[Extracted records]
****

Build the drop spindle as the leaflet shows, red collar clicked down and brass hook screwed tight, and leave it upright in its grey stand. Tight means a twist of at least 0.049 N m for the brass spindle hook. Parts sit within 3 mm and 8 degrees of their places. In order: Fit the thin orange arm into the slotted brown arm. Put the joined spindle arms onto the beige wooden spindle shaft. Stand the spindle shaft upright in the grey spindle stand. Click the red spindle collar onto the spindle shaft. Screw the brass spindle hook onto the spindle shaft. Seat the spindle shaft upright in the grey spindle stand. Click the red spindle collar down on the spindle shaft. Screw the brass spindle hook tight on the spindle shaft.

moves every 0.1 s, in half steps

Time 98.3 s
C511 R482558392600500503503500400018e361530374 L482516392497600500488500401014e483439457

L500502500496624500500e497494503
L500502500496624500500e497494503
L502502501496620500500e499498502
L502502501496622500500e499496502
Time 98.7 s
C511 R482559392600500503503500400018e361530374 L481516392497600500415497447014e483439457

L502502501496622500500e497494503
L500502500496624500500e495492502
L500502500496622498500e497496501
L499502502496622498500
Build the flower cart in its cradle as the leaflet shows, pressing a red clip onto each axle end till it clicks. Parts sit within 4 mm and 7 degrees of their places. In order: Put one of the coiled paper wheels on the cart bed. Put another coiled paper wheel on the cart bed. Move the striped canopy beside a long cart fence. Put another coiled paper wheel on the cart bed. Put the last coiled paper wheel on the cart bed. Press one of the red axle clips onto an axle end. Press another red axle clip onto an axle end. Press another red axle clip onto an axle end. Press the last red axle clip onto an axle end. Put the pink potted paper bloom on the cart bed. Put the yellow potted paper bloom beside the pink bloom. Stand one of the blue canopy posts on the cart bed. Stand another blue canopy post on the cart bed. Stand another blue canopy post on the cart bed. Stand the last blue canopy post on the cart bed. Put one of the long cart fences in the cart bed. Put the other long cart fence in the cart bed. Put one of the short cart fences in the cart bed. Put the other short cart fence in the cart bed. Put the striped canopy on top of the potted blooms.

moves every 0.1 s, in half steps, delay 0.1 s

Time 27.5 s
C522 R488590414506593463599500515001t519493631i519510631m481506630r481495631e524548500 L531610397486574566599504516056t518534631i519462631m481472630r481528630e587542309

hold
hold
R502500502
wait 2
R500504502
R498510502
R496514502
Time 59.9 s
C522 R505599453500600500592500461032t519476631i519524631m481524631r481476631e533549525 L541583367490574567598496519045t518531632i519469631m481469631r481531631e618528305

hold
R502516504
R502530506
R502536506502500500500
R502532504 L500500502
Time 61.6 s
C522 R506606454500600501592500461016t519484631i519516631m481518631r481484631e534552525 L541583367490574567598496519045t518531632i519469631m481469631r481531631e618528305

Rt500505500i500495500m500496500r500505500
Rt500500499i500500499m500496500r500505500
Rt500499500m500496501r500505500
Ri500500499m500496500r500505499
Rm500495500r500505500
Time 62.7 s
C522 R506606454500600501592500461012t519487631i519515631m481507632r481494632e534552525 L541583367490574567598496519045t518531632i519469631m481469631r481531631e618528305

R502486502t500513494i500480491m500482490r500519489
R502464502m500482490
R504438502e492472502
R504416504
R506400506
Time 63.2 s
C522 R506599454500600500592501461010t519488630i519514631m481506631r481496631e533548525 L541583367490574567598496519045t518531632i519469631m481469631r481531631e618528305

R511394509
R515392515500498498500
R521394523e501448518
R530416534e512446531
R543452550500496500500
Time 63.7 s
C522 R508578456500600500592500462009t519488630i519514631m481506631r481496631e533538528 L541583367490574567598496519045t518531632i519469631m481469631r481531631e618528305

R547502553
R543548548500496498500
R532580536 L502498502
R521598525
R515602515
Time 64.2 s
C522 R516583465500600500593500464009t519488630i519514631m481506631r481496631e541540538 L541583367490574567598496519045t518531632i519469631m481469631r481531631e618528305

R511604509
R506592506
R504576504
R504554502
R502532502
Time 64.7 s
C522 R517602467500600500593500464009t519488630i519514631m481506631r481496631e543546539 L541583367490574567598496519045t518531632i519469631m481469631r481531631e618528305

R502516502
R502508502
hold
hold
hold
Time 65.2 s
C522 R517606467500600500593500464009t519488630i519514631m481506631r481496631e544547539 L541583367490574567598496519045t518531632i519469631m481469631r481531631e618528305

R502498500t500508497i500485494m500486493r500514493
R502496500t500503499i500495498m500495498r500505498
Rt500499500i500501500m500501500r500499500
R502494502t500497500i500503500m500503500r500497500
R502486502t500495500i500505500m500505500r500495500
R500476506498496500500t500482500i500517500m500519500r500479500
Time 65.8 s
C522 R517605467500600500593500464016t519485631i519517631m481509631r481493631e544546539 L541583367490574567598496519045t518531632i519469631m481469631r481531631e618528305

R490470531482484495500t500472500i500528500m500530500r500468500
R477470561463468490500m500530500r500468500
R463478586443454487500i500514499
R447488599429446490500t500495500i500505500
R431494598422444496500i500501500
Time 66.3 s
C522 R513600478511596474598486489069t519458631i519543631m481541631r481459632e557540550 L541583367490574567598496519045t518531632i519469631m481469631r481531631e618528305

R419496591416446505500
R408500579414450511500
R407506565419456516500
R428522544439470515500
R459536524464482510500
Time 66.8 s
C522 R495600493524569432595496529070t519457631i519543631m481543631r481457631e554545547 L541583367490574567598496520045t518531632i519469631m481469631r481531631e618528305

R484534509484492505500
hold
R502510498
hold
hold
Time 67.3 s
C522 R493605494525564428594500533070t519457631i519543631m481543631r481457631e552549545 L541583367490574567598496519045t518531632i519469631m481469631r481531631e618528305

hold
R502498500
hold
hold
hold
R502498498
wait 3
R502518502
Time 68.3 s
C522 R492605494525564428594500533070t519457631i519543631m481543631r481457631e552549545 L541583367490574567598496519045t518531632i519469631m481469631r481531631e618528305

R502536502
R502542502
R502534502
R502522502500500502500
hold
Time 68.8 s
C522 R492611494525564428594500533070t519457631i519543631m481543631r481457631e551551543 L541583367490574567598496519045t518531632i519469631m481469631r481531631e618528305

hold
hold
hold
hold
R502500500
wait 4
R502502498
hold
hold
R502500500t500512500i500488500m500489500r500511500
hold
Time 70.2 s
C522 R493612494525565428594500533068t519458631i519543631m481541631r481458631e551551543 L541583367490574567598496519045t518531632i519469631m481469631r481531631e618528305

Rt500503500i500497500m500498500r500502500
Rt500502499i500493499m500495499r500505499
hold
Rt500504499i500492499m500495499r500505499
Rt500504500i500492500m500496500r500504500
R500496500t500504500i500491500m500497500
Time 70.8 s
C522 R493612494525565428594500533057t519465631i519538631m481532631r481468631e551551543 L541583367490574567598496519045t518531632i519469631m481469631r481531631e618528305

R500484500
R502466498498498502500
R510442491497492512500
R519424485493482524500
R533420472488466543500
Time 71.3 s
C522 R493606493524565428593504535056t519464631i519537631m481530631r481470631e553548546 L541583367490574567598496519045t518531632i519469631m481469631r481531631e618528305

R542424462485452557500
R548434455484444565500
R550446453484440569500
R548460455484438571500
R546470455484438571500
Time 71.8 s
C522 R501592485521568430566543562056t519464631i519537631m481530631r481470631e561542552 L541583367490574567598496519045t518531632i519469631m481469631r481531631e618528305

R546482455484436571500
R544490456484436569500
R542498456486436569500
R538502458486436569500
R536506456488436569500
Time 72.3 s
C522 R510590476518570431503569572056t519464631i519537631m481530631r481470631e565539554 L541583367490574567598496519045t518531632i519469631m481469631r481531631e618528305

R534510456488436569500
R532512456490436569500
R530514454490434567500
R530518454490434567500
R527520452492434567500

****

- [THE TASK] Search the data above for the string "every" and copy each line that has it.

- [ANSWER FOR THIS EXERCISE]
moves every 0.1 s, in half steps
moves every 0.1 s, in half steps, delay 0.1 s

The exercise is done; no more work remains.